Bore them, she’d said. Somehow, Dominic suspected that wasn’t the most likely outcome of this situation.

* * *

‘Of course, I’ve always found...’ Lord Hassleton said, and Faith tuned out again, secure in the knowledge that the peer liked the sound of his own voice far too much to ever expect her to comment on what he was actually saying. As long as she nodded occasionally and kept a polite smile on her lips, she’d be fine. And maybe one day, if she was really lucky, one of those waiters with the trays of champagne would come her way and give her another glass. Or brain Lord Hassleton with the silver tray. She wasn’t fussy.

This was her role, for now. She’d got her parents to keep quiet about her return, hiding out in her room until the photographers outside Fowlmere Manor grew bored. But it seemed her father was deadly serious about them working together on the regeneration. She couldn’t hide for ever, not if they were going to save the Manor, he said. They needed to get out there, meet people, start making new connections, new networks. And no one pulled a guilt trip quite like her father, so here she was, shaking hands, smiling politely and wishing she was anywhere else in the world.

It was only until her father got everything up and running, she told herself. After the intense interest about her return in the media, she needed this new boring Faith to make people forget her past. Then she could get on with fixing her future.

‘Faith!’ The bright voice to her left made Faith freeze. She didn’t relax one iota when she realised who it was.

‘Oh, Lord Hassleton,’ Sylvia said, her tone light and happy and lots of other things Faith wouldn’t really expect from Dominic’s sister. ‘I’m
so
sorry to interrupt. But you don’t mind if I steal Lady Faith away from you for just a moment or two, do you?
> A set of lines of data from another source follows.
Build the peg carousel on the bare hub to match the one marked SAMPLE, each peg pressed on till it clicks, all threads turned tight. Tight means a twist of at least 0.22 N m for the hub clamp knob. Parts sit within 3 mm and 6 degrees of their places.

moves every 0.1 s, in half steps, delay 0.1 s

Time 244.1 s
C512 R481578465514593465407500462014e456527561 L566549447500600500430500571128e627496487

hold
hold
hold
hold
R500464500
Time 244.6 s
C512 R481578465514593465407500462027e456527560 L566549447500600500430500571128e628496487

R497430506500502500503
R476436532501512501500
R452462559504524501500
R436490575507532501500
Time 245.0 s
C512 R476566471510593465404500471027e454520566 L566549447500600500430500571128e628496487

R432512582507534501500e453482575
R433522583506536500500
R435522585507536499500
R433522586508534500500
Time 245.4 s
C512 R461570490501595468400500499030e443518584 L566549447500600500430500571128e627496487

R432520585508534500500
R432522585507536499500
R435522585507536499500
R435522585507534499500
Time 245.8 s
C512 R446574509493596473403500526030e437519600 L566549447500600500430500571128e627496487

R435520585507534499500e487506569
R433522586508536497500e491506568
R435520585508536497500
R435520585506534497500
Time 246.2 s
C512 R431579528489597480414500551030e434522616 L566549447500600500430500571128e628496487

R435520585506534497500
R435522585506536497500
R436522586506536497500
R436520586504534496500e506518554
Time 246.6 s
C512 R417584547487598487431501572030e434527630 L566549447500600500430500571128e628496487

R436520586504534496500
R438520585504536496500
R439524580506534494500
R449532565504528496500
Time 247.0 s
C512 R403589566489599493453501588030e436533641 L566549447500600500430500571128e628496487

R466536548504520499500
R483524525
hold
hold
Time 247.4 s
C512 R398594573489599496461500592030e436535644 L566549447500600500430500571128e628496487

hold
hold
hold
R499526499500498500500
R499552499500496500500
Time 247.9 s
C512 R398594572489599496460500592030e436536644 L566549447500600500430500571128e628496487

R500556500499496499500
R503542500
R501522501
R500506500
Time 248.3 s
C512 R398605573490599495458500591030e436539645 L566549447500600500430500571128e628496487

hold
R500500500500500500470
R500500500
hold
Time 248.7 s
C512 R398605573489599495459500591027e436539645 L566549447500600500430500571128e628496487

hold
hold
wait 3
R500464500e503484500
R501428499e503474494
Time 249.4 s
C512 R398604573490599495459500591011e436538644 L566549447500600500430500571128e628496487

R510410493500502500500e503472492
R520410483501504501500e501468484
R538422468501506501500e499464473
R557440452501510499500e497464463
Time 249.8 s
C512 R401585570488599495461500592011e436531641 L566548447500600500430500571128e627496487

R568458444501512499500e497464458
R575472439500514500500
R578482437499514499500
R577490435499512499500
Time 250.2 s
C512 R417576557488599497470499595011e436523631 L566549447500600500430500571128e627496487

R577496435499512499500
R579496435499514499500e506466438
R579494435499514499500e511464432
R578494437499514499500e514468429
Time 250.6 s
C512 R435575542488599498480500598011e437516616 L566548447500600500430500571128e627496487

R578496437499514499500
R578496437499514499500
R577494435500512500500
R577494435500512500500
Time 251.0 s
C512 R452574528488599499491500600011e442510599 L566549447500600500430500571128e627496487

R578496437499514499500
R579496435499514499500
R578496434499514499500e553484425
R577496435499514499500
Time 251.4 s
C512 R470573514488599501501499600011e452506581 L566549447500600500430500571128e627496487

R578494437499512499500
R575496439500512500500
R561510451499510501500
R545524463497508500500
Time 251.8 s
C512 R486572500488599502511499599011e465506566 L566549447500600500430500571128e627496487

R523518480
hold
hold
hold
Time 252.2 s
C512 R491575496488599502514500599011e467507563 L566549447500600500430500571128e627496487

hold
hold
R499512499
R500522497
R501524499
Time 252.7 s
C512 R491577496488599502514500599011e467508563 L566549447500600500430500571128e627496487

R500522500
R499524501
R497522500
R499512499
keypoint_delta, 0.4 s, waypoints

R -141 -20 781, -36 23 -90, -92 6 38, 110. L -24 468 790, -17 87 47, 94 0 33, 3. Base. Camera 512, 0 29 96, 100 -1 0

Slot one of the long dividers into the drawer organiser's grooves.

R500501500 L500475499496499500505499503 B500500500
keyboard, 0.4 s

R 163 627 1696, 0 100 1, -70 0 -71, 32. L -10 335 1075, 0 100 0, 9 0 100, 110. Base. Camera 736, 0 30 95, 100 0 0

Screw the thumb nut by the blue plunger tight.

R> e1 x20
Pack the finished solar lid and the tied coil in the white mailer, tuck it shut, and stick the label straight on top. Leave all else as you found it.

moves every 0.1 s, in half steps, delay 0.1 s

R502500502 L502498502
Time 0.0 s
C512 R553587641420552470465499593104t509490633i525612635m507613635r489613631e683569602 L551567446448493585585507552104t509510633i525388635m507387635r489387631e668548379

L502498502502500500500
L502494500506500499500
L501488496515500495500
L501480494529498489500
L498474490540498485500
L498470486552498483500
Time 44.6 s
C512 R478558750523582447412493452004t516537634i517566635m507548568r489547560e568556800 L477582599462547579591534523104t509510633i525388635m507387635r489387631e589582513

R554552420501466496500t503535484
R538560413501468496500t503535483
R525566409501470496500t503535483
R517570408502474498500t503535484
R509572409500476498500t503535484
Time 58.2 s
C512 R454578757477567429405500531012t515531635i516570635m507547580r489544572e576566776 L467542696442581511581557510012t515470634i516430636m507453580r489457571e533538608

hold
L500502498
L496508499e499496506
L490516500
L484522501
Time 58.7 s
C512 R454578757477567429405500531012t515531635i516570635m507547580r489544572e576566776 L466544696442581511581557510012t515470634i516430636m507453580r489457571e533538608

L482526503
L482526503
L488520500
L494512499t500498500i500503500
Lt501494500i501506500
It’s been an
age
since I saw her, and I’m
dying
to catch up.’

Lord Hassleton looked down at Sylvia’s petite hand on his chubby arm and said, ‘No, no, of course not. You gels go and...talk, or whatever.’ He turned to Faith, and she quickly twisted her lips back into the fake smile she’d perfected in the mirror. ‘We’ll continue this another time, Lady Faith.’

‘I look forward to it,’ Faith lied.

But as she turned away from Lord Hassleton and let Sylvia lead her across the room, she started to think she might have had a better time listening to another hour’s rambling on sewage works near his estate, or whatever it was the man had been going on about.

Just steps away stood Dominic, watching her with wary eyes. How had she not noticed him come in? Too busy trying to stay awake while listening to Lord Hassleton drone on, she supposed. But now... Now she could feel the stares on her back, the anticipation in the room. Everyone knew they’d been together. Everyone knew she hadn’t been seen again since, until tonight. And everyone was waiting to see what would happen next.

‘I don’t think this is a good idea, Sylvia,’ she said, slowing to a halt.

‘Trust me, it is.’ Sylvia tucked a hand through Faith’s arm and dragged her forward, smiling like a politician. ‘Like I told him, the only way this ends is if you two act like it doesn’t matter.’

But it does matter,
Faith didn’t say.

‘Faith,’ Dominic said as they reached him, his voice cold and clipped. ‘I wouldn’t have expected to see you here.’

‘I lost a bet,’ Faith joked, and watched as Dominic’s eyebrows sank into a frown.

Sylvia glanced between them, eyes wide. ‘You know what? I think maybe I’d better leave you two to this.’

‘Probably safest,’ Faith agreed with a nod. Then, glancing around the room, she watched as every person there suddenly pretended not to be staring at them.

‘Actually,’ Faith said, turning away so most people couldn’t see her face, ‘why don’t we take this conversation out onto the balcony, Lord Beresford? Fewer witnesses that way.’

Sylvia’s eyes grew wider still, but Dominic just gave a sharp nod and took her arm. ‘Let’s go.’